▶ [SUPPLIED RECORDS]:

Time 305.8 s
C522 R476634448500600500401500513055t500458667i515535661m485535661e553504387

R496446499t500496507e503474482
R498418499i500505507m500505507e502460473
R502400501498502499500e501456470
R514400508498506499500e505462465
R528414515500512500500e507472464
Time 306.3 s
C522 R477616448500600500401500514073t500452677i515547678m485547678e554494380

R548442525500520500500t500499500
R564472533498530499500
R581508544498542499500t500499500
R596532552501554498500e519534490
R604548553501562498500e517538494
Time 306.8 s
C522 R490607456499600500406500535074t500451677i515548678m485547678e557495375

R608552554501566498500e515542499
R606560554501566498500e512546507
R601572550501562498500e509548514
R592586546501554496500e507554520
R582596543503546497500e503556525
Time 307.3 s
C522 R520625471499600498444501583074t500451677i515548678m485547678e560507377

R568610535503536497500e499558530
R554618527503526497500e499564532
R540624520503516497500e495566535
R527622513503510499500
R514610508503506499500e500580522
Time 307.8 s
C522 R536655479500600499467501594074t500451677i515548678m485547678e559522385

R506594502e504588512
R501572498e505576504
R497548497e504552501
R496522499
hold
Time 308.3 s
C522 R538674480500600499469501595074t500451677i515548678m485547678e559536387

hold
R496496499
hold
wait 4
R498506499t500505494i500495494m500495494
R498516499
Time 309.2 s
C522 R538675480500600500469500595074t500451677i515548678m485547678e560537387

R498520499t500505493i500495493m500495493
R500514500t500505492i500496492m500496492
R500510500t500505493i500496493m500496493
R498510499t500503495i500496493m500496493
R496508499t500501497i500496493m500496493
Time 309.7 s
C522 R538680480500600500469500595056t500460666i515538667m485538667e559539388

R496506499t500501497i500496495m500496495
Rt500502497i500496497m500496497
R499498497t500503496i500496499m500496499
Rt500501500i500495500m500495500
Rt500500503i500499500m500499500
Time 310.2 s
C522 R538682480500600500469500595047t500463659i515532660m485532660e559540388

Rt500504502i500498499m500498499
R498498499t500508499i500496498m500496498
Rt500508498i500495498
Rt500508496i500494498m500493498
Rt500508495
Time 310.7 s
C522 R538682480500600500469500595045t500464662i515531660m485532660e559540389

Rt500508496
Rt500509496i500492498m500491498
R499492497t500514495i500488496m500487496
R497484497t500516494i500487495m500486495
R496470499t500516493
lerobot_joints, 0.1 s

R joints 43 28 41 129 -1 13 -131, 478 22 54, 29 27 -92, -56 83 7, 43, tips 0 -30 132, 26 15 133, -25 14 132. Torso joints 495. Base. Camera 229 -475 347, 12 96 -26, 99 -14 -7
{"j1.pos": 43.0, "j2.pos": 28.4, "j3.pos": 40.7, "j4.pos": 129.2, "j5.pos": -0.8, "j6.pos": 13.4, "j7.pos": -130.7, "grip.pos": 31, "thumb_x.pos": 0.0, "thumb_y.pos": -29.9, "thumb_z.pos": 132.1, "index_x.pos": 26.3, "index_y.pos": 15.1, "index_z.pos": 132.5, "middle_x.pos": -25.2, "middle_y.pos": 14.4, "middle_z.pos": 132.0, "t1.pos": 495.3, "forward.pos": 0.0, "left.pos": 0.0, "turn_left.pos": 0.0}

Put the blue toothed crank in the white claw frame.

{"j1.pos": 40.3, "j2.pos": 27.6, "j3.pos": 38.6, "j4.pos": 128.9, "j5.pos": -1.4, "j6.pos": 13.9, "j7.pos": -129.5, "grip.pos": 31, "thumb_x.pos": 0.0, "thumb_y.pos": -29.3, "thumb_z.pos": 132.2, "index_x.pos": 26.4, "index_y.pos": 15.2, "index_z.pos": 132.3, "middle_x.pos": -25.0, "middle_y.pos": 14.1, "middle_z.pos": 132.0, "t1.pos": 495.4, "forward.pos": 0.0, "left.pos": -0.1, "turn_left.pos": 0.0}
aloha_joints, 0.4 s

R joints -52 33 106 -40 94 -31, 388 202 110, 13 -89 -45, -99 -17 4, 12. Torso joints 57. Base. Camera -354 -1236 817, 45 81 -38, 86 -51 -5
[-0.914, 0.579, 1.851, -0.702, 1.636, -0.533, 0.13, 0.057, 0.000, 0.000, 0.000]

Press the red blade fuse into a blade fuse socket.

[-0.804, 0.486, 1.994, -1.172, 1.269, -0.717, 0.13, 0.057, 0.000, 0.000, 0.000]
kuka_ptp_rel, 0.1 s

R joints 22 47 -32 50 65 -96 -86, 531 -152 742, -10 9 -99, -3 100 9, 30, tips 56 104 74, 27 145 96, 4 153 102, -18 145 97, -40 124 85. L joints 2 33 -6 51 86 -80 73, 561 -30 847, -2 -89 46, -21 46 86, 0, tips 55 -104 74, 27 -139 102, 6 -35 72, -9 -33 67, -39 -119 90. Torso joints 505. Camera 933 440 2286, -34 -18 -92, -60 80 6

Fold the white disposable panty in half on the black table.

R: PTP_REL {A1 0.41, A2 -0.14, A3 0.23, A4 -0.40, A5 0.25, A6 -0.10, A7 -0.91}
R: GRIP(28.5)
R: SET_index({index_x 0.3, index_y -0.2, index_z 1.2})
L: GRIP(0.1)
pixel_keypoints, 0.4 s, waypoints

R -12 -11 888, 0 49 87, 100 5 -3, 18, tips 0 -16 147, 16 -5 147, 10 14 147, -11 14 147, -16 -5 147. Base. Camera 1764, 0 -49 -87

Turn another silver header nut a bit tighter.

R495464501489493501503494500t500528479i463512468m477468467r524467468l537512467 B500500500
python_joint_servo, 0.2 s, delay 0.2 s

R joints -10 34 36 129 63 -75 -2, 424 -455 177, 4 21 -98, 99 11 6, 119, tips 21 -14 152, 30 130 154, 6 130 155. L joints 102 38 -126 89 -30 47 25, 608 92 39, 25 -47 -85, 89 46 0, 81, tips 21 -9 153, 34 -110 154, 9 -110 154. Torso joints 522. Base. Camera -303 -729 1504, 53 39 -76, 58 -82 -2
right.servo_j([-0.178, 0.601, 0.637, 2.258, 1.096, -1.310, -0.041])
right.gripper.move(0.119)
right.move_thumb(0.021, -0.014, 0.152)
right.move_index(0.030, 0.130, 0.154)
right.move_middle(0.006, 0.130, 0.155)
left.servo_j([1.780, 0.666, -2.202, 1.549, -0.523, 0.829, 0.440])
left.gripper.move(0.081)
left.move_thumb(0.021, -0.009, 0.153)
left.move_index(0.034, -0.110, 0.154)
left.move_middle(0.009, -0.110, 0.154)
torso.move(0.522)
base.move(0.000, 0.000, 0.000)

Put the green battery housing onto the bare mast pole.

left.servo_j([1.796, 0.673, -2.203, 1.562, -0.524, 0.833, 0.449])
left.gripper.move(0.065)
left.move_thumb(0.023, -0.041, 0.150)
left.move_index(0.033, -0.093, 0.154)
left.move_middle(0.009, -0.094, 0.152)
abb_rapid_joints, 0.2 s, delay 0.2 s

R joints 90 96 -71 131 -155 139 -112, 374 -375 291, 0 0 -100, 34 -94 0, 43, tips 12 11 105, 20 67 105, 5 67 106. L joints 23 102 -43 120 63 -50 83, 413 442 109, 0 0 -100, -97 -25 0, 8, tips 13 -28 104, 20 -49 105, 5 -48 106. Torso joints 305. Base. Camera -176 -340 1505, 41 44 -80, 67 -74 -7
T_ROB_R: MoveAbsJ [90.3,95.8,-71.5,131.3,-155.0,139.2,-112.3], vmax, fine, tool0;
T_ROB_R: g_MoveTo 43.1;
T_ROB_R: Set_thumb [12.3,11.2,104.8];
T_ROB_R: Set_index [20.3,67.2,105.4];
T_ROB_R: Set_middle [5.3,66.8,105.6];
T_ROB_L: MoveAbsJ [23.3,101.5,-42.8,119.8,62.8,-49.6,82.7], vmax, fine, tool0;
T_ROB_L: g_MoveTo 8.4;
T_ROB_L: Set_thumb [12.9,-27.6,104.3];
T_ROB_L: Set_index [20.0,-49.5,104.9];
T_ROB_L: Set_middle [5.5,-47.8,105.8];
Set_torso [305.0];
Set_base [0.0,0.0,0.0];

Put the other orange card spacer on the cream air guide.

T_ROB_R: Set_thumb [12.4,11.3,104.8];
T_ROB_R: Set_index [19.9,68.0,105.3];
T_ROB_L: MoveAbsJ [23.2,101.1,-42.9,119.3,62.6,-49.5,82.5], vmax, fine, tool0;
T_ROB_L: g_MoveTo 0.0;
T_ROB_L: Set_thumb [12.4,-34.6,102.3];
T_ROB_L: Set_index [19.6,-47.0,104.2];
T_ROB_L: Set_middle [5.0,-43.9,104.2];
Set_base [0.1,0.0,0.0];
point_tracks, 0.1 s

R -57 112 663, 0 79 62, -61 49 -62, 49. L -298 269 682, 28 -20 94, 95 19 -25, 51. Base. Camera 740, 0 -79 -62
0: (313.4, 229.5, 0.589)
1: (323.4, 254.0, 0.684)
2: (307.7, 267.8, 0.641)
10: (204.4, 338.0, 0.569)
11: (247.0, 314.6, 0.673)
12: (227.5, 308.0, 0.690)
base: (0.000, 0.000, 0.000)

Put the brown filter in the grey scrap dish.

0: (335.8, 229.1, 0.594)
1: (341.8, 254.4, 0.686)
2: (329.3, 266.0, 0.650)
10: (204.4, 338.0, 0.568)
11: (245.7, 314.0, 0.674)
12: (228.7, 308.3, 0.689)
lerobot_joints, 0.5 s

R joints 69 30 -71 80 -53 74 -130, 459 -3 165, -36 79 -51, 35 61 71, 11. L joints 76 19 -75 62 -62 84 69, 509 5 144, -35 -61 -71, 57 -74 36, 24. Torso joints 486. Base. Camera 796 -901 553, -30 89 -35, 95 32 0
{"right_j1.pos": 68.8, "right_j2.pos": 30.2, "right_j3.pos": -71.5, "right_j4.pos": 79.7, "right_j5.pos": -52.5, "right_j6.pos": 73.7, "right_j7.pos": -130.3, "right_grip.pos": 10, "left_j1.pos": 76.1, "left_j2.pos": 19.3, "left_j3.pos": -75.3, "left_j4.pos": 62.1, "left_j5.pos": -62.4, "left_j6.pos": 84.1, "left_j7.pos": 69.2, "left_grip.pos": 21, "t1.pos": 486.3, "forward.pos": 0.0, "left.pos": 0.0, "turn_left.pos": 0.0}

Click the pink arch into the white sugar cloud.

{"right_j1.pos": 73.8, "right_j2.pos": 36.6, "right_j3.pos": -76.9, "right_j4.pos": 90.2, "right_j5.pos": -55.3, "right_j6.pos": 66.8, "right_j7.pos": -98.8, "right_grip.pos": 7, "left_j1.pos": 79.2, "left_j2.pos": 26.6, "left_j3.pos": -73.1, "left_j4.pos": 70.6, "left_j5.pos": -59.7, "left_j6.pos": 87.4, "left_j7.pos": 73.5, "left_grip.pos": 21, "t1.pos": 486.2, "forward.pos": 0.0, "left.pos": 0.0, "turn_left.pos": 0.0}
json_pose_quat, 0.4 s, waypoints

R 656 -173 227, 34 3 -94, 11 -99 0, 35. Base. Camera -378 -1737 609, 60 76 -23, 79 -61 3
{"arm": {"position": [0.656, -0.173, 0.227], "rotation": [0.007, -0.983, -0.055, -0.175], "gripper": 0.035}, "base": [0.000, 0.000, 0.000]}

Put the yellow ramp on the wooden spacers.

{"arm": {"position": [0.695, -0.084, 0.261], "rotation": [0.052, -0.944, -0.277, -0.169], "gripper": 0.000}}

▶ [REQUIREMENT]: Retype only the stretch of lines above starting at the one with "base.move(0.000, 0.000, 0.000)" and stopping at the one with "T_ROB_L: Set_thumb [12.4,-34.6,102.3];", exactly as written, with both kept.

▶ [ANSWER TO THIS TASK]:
base.move(0.000, 0.000, 0.000)

Put the green battery housing onto the bare mast pole.

left.servo_j([1.796, 0.673, -2.203, 1.562, -0.524, 0.833, 0.449])
left.gripper.move(0.065)
left.move_thumb(0.023, -0.041, 0.150)
left.move_index(0.033, -0.093, 0.154)
left.move_middle(0.009, -0.094, 0.152)
abb_rapid_joints, 0.2 s, delay 0.2 s

R joints 90 96 -71 131 -155 139 -112, 374 -375 291, 0 0 -100, 34 -94 0, 43, tips 12 11 105, 20 67 105, 5 67 106. L joints 23 102 -43 120 63 -50 83, 413 442 109, 0 0 -100, -97 -25 0, 8, tips 13 -28 104, 20 -49 105, 5 -48 106. Torso joints 305. Base. Camera -176 -340 1505, 41 44 -80, 67 -74 -7
T_ROB_R: MoveAbsJ [90.3,95.8,-71.5,131.3,-155.0,139.2,-112.3], vmax, fine, tool0;
T_ROB_R: g_MoveTo 43.1;
T_ROB_R: Set_thumb [12.3,11.2,104.8];
T_ROB_R: Set_index [20.3,67.2,105.4];
T_ROB_R: Set_middle [5.3,66.8,105.6];
T_ROB_L: MoveAbsJ [23.3,101.5,-42.8,119.8,62.8,-49.6,82.7], vmax, fine, tool0;
T_ROB_L: g_MoveTo 8.4;
T_ROB_L: Set_thumb [12.9,-27.6,104.3];
T_ROB_L: Set_index [20.0,-49.5,104.9];
T_ROB_L: Set_middle [5.5,-47.8,105.8];
Set_torso [305.0];
Set_base [0.0,0.0,0.0];

Put the other orange card spacer on the cream air guide.

T_ROB_R: Set_thumb [12.4,11.3,104.8];
T_ROB_R: Set_index [19.9,68.0,105.3];
T_ROB_L: MoveAbsJ [23.2,101.1,-42.9,119.3,62.6,-49.5,82.5], vmax, fine, tool0;
T_ROB_L: g_MoveTo 0.0;
T_ROB_L: Set_thumb [12.4,-34.6,102.3];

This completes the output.